Connolly v. Morreale (In re Morreale)

Case Type:
Business
Case Status:
Affirmed
Citation:
BAP No. CO-18-063 (10th Circuit, Jan 22,2019) Published
Tag(s):
Ruling:
Chapter 7 trustee, who had obtained an order in the Chapter 11 case of debtor's single-member LLC substituting himself for debtor as manager of LLC and authorizing him to manage and operate LLC's business, filed application requesting to be paid commissions in the Chapter 7 case based upon disbursements made not only in the Chapter 7 case, but in LLC's case as well. Debtor objected, arguing that trustee should only be granted a commission on disbursements made in the Chapter 7 case. The bankruptcy court denied the relief requested by the chapter 7 trustee and the 10th Cir. BAP affirmed.
Procedural context:
Chapter 7 trustee filed application for compensation seeking commissions based on disbursements made in both the chapter 7 case and the chapter 11 case. the bankruptcy court denied the request to the extent it sought commissions based on disbursements made in the chapter 11 case. The chapter 7 trustee appealed to the 10th Cir. BAP.
Facts:
Samuel Morreale (“Morreale”) organized, owned, and managed a single-member limited liability company, Morreale Hotels, LLC (“MHLLC” or “LLC”), that acquired, renovated, and operated two properties. MHLLC filed a Chapter 11 petition in December of 2012 and Morreale filed an individual chapter 11 case in October of 2013, which was subsequently converted to chapter 7 in 2014. The chapter 7 trustee in Morreale’s individual case obtained an order in MHLLC’s chapter 11 case substituting himself for Morreale as manager of MHLLC and authorizing him to manage and operate the business of MHLLC. Thereafter, the trustee proposed a plan of liquidation after seeking and obtaining bankruptcy court approval to sell the MHLLC properties. Acting as MHLLC’s manager, the trustee sold the two properties in MHLLC’s chapter 11 case and disbursed the proceeds of those sales to MHLLC’s secured and unsecured creditors. Surplus funds were paid to Morreale’s chapter 7 estate. Neither the confirmed amended chapter 11 plan of liquidation, nor the sale motions filed in MHLLC's chapter 11 case addressed whether the trustee would be compensated in connection with the MHLLC sales. Nor did the trustee seek appointment as a chapter 11 trustee or a professional in the chapter 11 case. When he filed his application requesting to be paid commissions in the chapter 7 case based upon disbursements made in both cases, Morreale objected.
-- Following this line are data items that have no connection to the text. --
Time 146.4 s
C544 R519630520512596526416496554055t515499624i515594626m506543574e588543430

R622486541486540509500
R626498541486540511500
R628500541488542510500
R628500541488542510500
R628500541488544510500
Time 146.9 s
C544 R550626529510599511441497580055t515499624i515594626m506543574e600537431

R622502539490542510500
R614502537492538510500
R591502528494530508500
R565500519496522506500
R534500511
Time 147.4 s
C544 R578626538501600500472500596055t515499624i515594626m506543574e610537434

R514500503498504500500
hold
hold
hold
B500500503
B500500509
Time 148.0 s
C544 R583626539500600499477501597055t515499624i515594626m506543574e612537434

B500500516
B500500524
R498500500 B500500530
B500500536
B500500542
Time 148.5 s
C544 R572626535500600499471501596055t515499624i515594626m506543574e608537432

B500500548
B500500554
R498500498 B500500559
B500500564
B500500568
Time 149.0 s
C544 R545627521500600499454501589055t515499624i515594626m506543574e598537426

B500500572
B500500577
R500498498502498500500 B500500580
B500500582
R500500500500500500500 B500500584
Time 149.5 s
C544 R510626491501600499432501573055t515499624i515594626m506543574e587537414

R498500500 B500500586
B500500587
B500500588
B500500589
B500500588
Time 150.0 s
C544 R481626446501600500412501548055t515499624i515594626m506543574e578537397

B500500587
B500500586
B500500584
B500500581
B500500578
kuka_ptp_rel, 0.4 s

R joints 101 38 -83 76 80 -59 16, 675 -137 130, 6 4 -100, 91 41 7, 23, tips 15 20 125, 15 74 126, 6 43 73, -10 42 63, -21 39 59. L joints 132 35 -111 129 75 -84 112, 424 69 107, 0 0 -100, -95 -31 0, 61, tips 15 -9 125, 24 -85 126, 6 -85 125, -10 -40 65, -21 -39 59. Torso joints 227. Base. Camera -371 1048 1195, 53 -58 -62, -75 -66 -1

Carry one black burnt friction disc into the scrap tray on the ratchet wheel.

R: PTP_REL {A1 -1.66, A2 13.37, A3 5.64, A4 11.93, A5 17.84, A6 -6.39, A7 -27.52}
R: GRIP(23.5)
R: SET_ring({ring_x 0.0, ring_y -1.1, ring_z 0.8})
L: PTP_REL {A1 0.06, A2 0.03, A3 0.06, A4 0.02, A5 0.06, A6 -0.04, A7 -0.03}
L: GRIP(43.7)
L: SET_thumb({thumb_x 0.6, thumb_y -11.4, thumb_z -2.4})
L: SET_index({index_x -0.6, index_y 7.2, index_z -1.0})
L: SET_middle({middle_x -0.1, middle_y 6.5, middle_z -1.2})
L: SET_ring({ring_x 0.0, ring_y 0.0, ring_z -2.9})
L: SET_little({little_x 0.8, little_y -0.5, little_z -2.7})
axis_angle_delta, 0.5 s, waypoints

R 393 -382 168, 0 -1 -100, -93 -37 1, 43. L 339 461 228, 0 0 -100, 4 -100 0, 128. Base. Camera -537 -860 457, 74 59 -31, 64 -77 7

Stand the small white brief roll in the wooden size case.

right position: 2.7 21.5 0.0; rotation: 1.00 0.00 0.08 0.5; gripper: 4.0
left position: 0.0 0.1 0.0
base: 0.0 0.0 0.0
Because the chapter 7 estate also contained more funds than necessary to pay all its creditors, Morreale claimed an interest in the surplus. Morreale asserted that under section 326(a)’s formula, the trustee should only be granted a commission on disbursements made in the chapter 7 case. The chapter 7 trustee responded that because his actions in MHLLC's chapter 11 case benefitted the chapter 7 estate, he should receive section 326(a) commissions on what he disbursed in the chapter 11 case. The sole issue before the bankruptcy court was whether section 326(a) included the chapter 11 disbursements in the chapter 7 commission base, for purposes of calculating his compensation as chapter 7 trustee. The bankruptcy court concluded it did not and denied the chapter 7 trustee a commission on the chapter 11 disbursements.